RubyTags is a small XML/HTML construction templating library for Ruby, inspired by JavaTags.
It can renders fragments like:
html5(attr(lang: "en"),
head(
meta(attr('http-equiv': "Content-Type", content: "text/html; charset=UTF-8")),
title(text("title")),
link(attr(href: "xxx.css", rel: "stylesheet"))
)
).render
in html:
<!DOCTYPE html>
<html lang='en'>
<head>
<meta http-equiv='Content-Type' content='text/html; charset=UTF-8'/>
<title>title</title>
<link href='xxx.css' rel='stylesheet'/>
</head>
</html>
Add this line to your application's Gemfile:
gem 'ruby-tags'
And then execute:
$ bundle install
Or install it yourself as:
$ gem install ruby-tags
To convert html to Ruby-Tags format try online converter.
Include module Html
in your class.
class Layout
include Ruby::Tags::Html
#...
end
You have different ways to use attributes.

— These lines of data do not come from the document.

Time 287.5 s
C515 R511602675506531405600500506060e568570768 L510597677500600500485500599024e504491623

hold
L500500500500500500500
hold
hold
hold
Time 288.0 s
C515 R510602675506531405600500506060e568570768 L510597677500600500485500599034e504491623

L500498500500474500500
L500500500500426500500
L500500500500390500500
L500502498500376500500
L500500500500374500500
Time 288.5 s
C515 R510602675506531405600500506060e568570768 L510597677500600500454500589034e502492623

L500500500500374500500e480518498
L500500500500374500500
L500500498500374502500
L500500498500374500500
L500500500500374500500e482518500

Using Ruby#Hash definition, i.e. name: "value"
, :name => "value"
in attr
method.
attr(class: "navbar", style: "border: 0;")

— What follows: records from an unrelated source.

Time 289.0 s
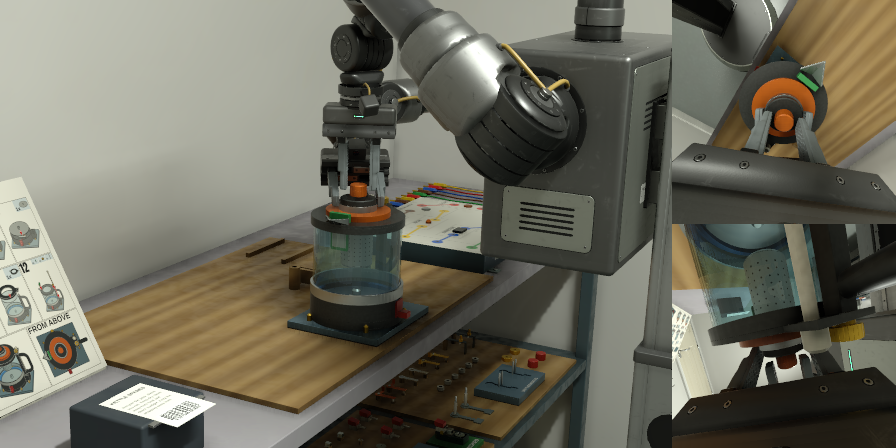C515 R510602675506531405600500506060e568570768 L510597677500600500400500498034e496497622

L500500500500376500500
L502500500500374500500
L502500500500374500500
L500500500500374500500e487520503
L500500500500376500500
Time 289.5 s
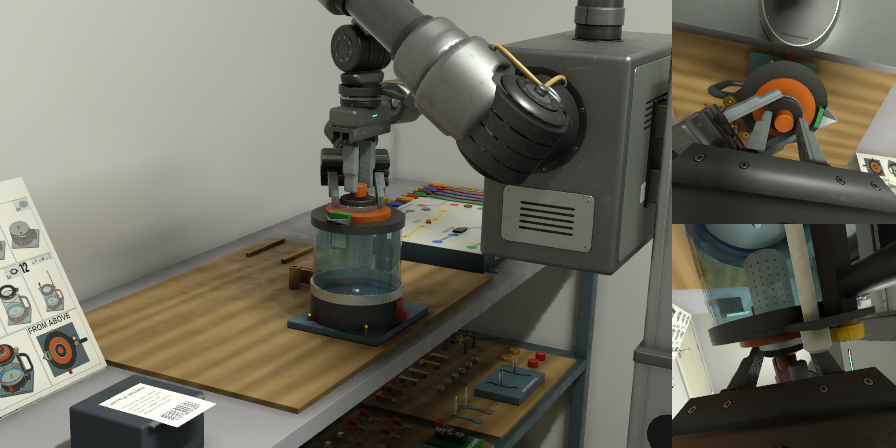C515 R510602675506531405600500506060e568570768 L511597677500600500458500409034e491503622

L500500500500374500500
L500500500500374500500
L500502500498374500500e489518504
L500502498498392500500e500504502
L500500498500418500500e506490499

An attribute can be built fluently with add
method, using key-value or Attribute
overload
attr()
.add(class: "fa fa-up", xxx: "show")
.add(style: "border: 0;")
attr()
.add(attr(class: "navbar"))
.add(attr(style: "border: 0;")
add method
appends values if already defined for an attribute
attr(class: "navbar")
.add(class: "fa fa-up")
.add(style: "border: 0;")
renders
class='navbar fa fa-up' style='border: 0;'
An attribute can be modified with remove method, using key-value, Attribute overload or key
attr(class: ".some fa fa-up", xxx: "fa fa-up")
.remove(class: "fa-up")
.remove(xxx: "fa")
.remove(xxx: "fa-up")
renders
class='.some fa'
attr(class: ".some fa fa-up", xxx: "fa fa-up").remove(:class)
renders
xxx='fa fa-up'
see unit tests for other examples
An example of page layout:
class Layout
include Ruby::Tags::Html
def initialize(title, body)
@title = title
@body = body
end
def render
html5(
head(
meta(attr(charset: "utf-8")),
meta(attr('http-equiv': "X-UA-Compatible", content: "IE=edge")),
meta(attr(name: "viewport", content: "width=device-width, initial-scale=1")),
title(text(@title)),
link(attr(rel: "stylesheet", href: "/css/bootstrap.min.css")),
link(attr(rel: "stylesheet", href: "/css/app.css"))
),
body(
@body,
script(attr(src: "/js/jquery.min.js")),
script(attr(src: "/js/bootstrap.min.js"))
)
).render
end
end
An example of table using reduce:
data = [{ th1: "value1", th2: "value2" }, { th1: "value3", th2: "value4" }]
header = data.first.keys
table(attr(class: "table"),
thead(
header.reduce(tr) { |tr, header| tr.add(th(text(header.to_s))) },
),
data.reduce(tbody) do |tbody, record|
tbody.add(
header.reduce(tr) { |row, key| row.add(td(text(record[key]))) }
)
end
)
Ruby-Tags defines Text, Void, NonVoid and Group elements (see W3C Recommendation).
Every tag method (e.g. html5, body and so on) is defined as method using a Void or NonVoid element in accordance with W3C Recommendation.
To render text use text
method.
text("aaa")
To render list of Elements use group
method.
...
list = %w(a b c).map { |x| li(text(x)) }
ul(
group(*list)
)
...
You can also use add
method to add children/sibling to a NonVoid/Void element respectively, for example:
...
g = group()
%w(a b c).each { |x| g.add(li(text(x))) }
...
ul = ul()
%w(a b c).each { |x| ul.add(li(text(x))) }
Or in a builder/fluent syntax way:
ul()
.add(li(text("item 1")))
.add(li(text("item 2")))
.add(li(text("item 3")))
div(attr(class: "xxx"))
.add(span(text("content")))
.add(p(text("other content")))
Elements are equal ignoring attribute order definition, for example:
def test_equality
div1 = NonVoid.new("div", Attribute.new(a: "b", c: "d"))
div2 = NonVoid.new("div", Attribute.new(c: "d", a: "b"))
assert_equal div1, div2
end
see unit tests for other examples
After checking out the repo, run rake test
to run the tests.
Bug reports and pull requests are welcome on GitHub at https://github.com/manlioGit/ruby-tags.
The gem is available as open source under the terms of the MIT License.